January 16, 2015
Sir, Tom Braithwaite and Martin Arnold write: “Together with regulatory and investor pressure for higher returns, universal banks have lost their luster around the world”, “Regulators test the universal banking model”, January 16.
Of course the minimum minimorum equity banks were required to hold against some assets, 1.6 percent of the AAArisktocracy, and even zero in the case of “infallible” sovereigns, served as a potent growth hormone for the too big to fail banks. No doubt about it.
But, the problem is not that imposing, for instance an 8 percent equity requirement against all assets, would fatally wound big banks, or in this case the universal banking model. The real problem is that the journey from here to there would be extremely difficult. But since it really was the regulator, the supposedly responsible parent, who so foolishly gave in to what the children, the banks screamingly wanted, it really should be the regulator who now must assume his responsibilities to help the banks, the children, to adapt to the new much firmer rules of the house.

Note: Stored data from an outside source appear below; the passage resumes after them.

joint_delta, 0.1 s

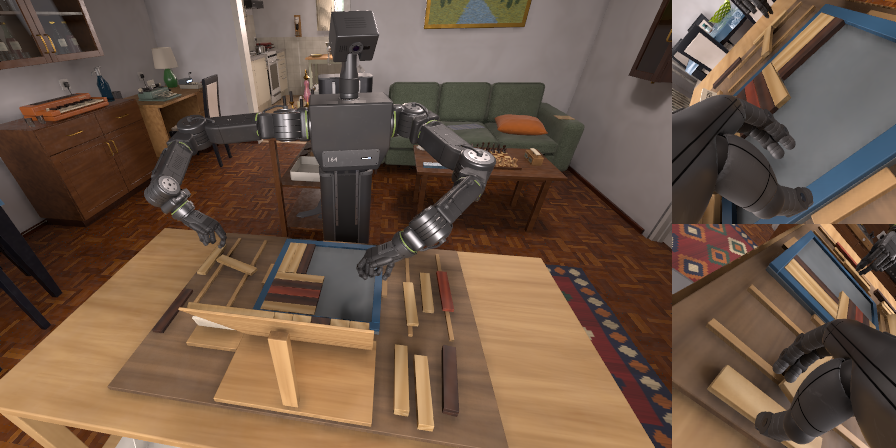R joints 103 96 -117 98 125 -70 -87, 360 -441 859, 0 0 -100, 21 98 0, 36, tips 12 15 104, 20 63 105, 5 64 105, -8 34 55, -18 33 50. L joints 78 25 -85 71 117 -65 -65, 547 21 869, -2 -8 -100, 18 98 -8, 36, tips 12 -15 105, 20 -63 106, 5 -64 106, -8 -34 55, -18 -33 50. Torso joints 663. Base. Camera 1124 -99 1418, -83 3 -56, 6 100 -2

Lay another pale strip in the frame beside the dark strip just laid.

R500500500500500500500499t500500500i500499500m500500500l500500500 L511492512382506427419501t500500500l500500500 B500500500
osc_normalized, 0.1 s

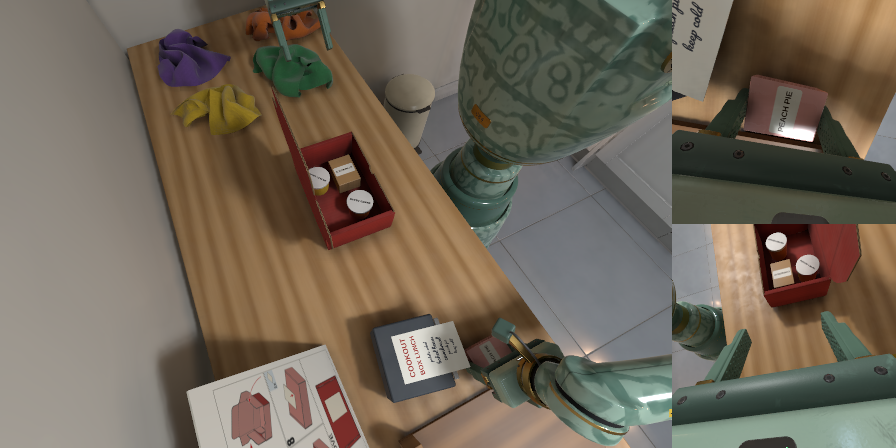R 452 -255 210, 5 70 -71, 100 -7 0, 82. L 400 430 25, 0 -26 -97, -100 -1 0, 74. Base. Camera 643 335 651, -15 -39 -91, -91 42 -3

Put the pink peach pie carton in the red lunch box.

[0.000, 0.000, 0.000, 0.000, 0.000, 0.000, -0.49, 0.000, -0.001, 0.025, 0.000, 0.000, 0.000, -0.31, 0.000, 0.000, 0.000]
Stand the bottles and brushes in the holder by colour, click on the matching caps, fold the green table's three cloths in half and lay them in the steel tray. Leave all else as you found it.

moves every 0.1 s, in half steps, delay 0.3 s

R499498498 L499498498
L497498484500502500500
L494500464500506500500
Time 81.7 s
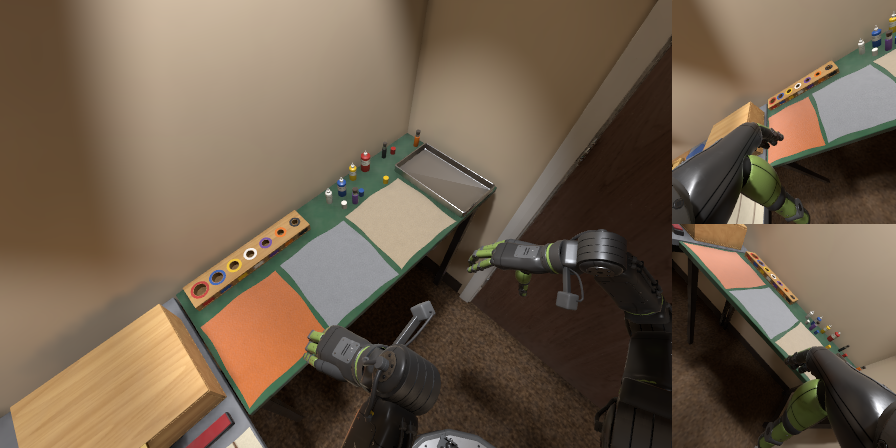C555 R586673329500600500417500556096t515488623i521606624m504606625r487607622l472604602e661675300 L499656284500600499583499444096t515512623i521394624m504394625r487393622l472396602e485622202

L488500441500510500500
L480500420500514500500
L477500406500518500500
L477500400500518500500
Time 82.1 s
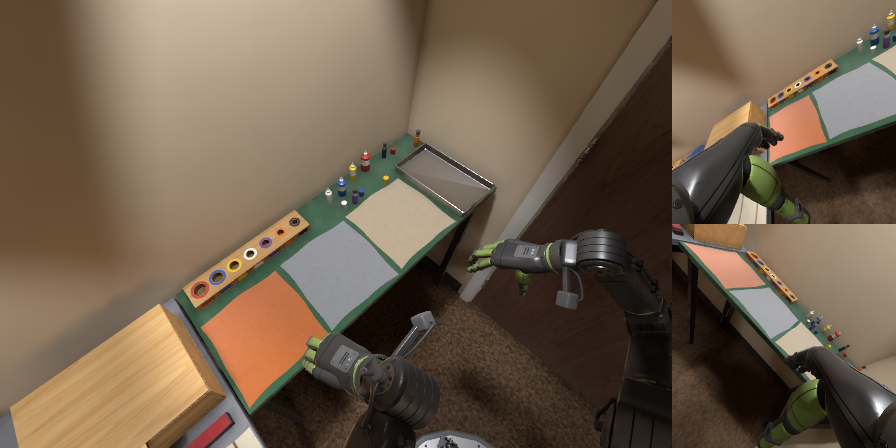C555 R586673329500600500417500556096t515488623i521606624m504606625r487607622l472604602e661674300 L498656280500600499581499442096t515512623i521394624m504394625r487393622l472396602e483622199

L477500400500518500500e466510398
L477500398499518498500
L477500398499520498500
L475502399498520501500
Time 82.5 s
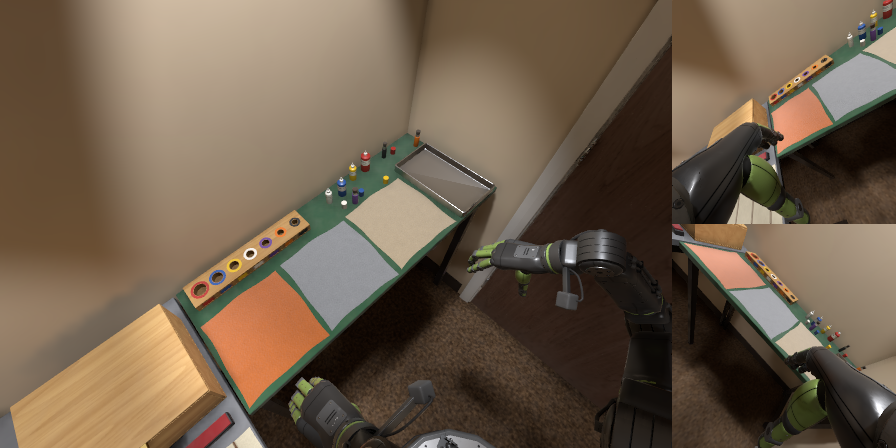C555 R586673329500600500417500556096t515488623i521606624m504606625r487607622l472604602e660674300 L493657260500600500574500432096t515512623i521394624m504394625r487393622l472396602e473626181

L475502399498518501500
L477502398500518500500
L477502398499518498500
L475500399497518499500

If only enough of the QE’s had been invested in bank equity, to make up completely for the equity shortfall caused by new requirements, central banks would probably now be reselling those shares to an avid market. That because, for a bank’s shareholders, it is also the journey from here to there that most frightens them. To have less risky bank shares producing lower returns is no problem whatsoever for any normal shareholder.
To sell such bank equity assistance scheme, could indeed be politically nightmarish… but if we want to put some decent order back in the system, in order to avoid our kids and grandchildren becoming a lost generation, someone has to do it.
FT, what about at least daring to talk about it?